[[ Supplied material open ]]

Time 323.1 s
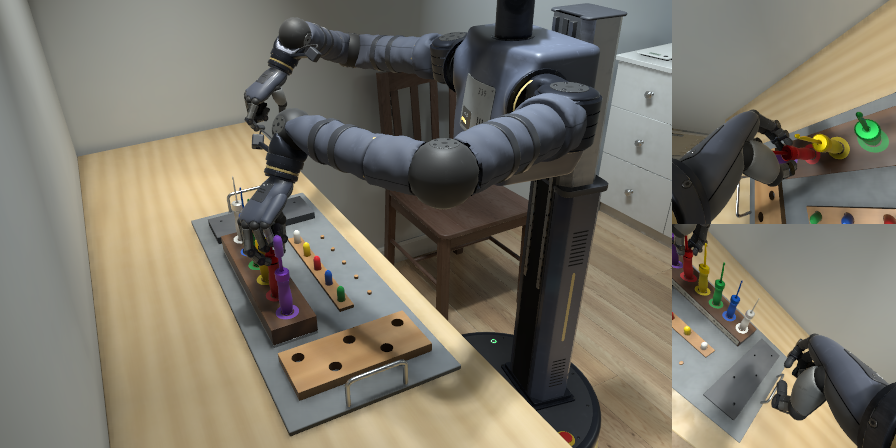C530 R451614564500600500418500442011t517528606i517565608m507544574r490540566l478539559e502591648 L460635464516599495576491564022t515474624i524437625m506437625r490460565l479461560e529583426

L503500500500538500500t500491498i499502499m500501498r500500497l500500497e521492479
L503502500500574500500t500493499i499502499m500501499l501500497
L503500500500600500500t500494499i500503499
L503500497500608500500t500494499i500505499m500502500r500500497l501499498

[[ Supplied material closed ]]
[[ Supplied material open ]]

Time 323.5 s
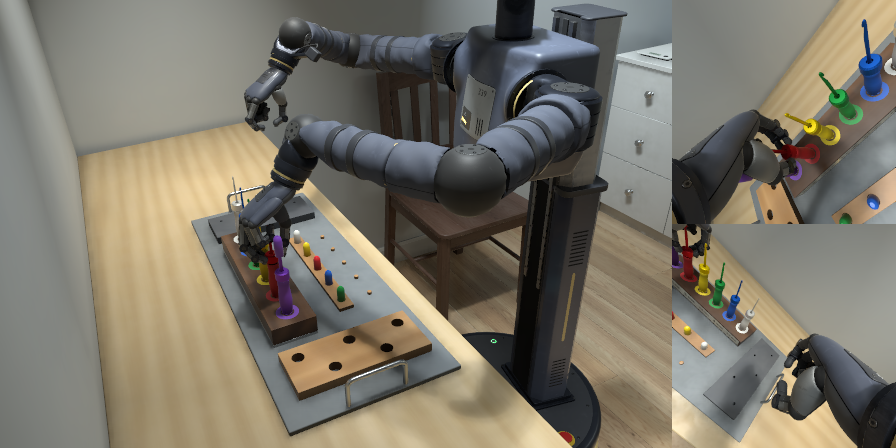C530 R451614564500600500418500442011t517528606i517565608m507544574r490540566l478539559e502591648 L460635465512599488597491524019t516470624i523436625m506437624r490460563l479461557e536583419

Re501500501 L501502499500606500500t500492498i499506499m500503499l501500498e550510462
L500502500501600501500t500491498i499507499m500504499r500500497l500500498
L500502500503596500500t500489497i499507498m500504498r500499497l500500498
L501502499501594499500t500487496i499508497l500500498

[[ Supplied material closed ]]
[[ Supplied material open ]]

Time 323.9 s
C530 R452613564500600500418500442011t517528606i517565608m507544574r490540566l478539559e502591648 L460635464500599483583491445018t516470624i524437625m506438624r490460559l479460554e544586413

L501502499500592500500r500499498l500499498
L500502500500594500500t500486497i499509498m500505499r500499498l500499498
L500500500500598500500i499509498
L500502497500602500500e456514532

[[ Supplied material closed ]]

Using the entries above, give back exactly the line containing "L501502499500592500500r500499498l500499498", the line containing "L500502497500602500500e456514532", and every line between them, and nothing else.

L501502499500592500500r500499498l500499498
L500502500500594500500t500486497i499509498m500505499r500499498l500499498
L500500500500598500500i499509498
L500502497500602500500e456514532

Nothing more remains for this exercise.